More from "The Human Magnet Syndrome"

All relationships are created and maintained by conscious and unconscious factors. The conscious preferences create the foundation on which the unconscious dynamics unfold.

Although conscious choice and personal preference are important in choosing a romantic partner, they are clearly secondary to unconscious preferences.

'Chemistry' or an intense attraction experience occurs when both conscious and unconscious attraction dynamics come together to create a formidable hypnotic-like love force. With conscious and unconscious compatibility, the new and exciting romantic partnership is often beyond the conscious mind's capacity to regulate it. Although these deep feelings have a conscious 'voice', they are often muted by the more powerful unconscious drive to merge emotionally, personally, and sexually. The instinctive attraction experience results in a rush of powerful euphoric feelings that will convince any two star-crossed lovers that they are perfectly matched. Even when there are signs of incompatibility, they still fall victim to their instinctual urges. This is the Human Magnet Syndrome.

According to many psychological theorists, we unconsciously gravitate toward relationships that are familiar and reminiscent of those experienced during our childhood. Without positive experiences in healthy relationships, both emotional manipulators and codependents ironically felt awkward and anxious when their romantic interest is healthy or emotionally balanced.

When codependents meet a prospective healthy lover, they feel anxious and nervous because they do not know how to participate in a mutual discussion or a dating situation that involves an equal amount of sharing, and giving. They simply do not know how to be an equal participant to a relationship. Hence pushed into a mutual and reciprocal relationship, codependents quickly move toward the 'relationship exit door'.
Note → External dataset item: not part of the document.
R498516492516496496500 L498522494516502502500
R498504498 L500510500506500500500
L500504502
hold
When a codependent and an emotional manipulator consciously experience each other as attractive,they are magnetically drawn together because of their instinctive knowledge of dysfunctional environments. The feeling of attraction is extraordinarily deep - almost trance-like. These unconscious feelings of familiarity and comfort bring about feelings of safety and security. In actuality, the feelings of safety and security are only an illusion. They are directly connected to unconscious memories of their childhood dysfunctional relationship with their emotional manipulator parent.

Because codependents and emotional manipulators really dysfunctionally compatible, they experience intense excitement in the beginning phase of their relationship. The emotional manipulator's confidence, charm and need to be the center of attention will create a barrage of emotional fireworks for the codependent. The great listening skills, patience and accommodating nature of the codependent, as well as their unconditional acceptance, endless support and empathy will stoke the fire of the emotional manipulator's romantic fantasies. These two are likely to be instantly bonded by virtue of their compatible dysfunctional traits/personalities. Love will bloom as these two lovers experience their new relationship as a perfect fit.
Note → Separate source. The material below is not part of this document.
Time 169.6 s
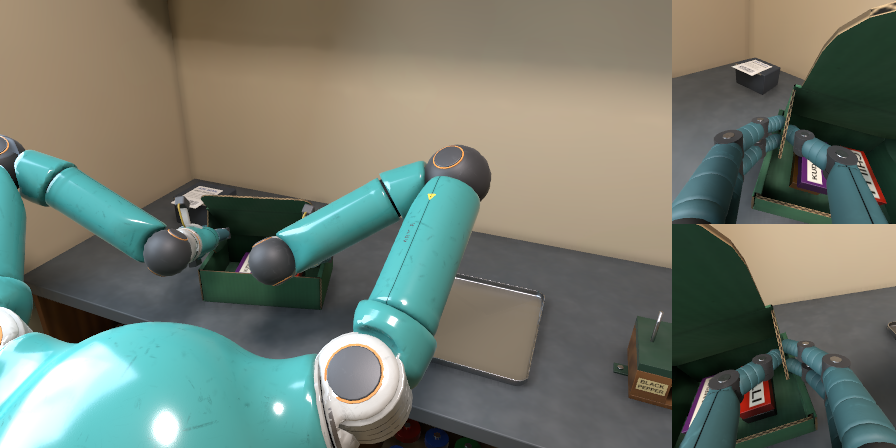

Codependents instinctively react to the emotional manipulator's narcissistic traits in a positive manner, finding them intensely attractive, desirable and strangely familiar. They are reflexively attracted to narcissistic individuals who match up with their submissive, giving and sacrificial nature.
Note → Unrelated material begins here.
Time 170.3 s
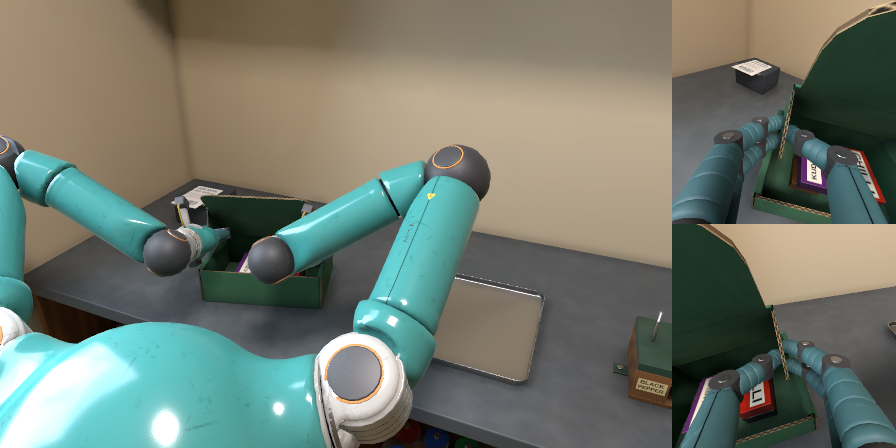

Codependents take great pride in their natural and well-developed abilities to be compassionate, patient and giving. Since codependents feel at ease and are comfortable with the role of sacrificing their own needs, while tending to the needs of others, they are naturally attracted to individuals who responded favorably to their caretaking role. Their selflessness and ability to absorb their partner's problems, making them the perfect sounding board for someone who is self-centered and self-consumed. They experience a form of pseudo self-esteem when they are in a relationship in which they feel needed and appreciated. It's as if they were born to help, solve and sacrifice.

Because the codependent is beguiled by their prospective partner's charismatic personality, they are unable to recognize the potential harm that these individuals can cause them. Despite the fact they do not intentionally seek narcissistic romantic partners, they unfortunately find themselves perpetually in their company.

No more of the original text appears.